What smart operators should do next

  • Audit your role's AI exposure. If your job involves tasks that can be described in a clear prompt (summarize this report, draft this email, find trends in this data), you are in the blast radius. McKinsey's internal cuts and Accenture's 11,000 layoffs prove that even elite firms are not immune.
  • Develop hybrid skills. Learn how to manage AI tools, not just use them. Companies need people who can validate AI outputs, catch hallucinations, integrate AI into workflows, and train non-technical teams. Salesforce, IBM, and Accenture are all investing in retraining programs, but they are selective. If you wait for your employer to offer training, you are already behind.
  • Position yourself as an AI integrator. The next five years will see a wave of mid-sized companies trying to deploy AI without the budgets of Amazon or Microsoft. Consultants and operators who can translate AI capabilities into business outcomes (cost savings, faster time to market, better customer experience) will capture outsized value.
  • Build a portfolio of human-only skills. Relationship management, negotiation, ethical judgment, and strategic intuition remain hard for AI to replicate.

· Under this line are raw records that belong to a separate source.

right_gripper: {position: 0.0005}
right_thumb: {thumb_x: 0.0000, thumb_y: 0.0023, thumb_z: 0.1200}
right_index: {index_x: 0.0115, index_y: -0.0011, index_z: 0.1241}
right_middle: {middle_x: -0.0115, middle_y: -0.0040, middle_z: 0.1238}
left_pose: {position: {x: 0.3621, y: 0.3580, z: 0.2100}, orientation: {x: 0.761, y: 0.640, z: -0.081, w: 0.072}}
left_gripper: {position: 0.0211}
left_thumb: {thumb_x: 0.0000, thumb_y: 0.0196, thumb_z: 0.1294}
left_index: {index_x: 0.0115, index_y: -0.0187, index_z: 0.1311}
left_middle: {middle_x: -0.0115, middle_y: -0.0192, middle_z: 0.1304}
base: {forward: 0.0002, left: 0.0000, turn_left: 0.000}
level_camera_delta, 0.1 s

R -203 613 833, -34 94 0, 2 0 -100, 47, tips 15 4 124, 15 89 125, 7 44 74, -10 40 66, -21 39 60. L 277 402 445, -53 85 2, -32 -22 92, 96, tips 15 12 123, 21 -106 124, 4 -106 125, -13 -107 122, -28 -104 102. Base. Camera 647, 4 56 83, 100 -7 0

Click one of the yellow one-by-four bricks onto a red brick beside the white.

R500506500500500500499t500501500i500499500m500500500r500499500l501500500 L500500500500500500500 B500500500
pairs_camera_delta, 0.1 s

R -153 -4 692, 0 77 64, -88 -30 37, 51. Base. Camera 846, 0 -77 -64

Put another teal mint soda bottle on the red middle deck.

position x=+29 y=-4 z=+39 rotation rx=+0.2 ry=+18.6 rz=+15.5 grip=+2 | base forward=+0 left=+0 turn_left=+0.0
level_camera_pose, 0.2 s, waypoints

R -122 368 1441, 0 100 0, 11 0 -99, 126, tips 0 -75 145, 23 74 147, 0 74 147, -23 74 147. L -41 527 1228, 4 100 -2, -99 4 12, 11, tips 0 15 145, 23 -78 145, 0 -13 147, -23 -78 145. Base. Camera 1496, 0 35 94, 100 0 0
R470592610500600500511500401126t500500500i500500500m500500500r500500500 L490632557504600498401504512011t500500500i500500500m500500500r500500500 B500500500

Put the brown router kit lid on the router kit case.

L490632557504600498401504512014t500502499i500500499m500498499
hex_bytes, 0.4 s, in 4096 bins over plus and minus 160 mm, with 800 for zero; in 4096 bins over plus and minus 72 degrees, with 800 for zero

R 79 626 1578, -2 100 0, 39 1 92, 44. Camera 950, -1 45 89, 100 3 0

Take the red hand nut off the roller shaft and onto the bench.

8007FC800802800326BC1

If your current role leans heavily on execution and light on judgment, rebalance fast.

Calculating Your AI Investment ROI: A Framework for Decision-Makers

The shift toward AI-driven operations fundamentally changes enterprise financial modeling. Companies must evaluate three critical metrics: infrastructure costs (compute, training data, and ongoing optimization), adoption velocity (time to productive deployment), and cost avoidance (reduction in headcount, process inefficiencies, and manual labor). Leading organizations are documenting $9-12 in cost reduction for every $1 invested in AI infrastructure over a three-year period. This ROI calculation becomes essential when boards allocate capital budgets and set technology spending priorities. Your organization's ability to quantify these returns directly affects shareholder value creation and competitive positioning

What this means for you over the next two to five years

The 100,000 layoffs in 2025 are not a one-time shock, they are the start of a sustained restructuring. Citigroup plans to cut 20,000 jobs by 2026 as automation spreads across middle-office functions. Lufthansa expects to eliminate 4,000 administrative roles by 2030. UPS laid off 48,000 workers under its "Network of the Future" initiative, citing AI-enabled logistics.

For consulting and strategy professionals, the playbook is clear: become the person who deploys AI, not the person replaced by it. The firms that survive will be leaner, more technical, and built around AI-augmented teams. The professionals who thrive will combine deep domain expertise with technical fluency and the judgment to know when AI is wrong.

ChatGPT's new personality controls are a reminder that AI is becoming more human-like every month. The question is whether your career is becoming more AI-proof.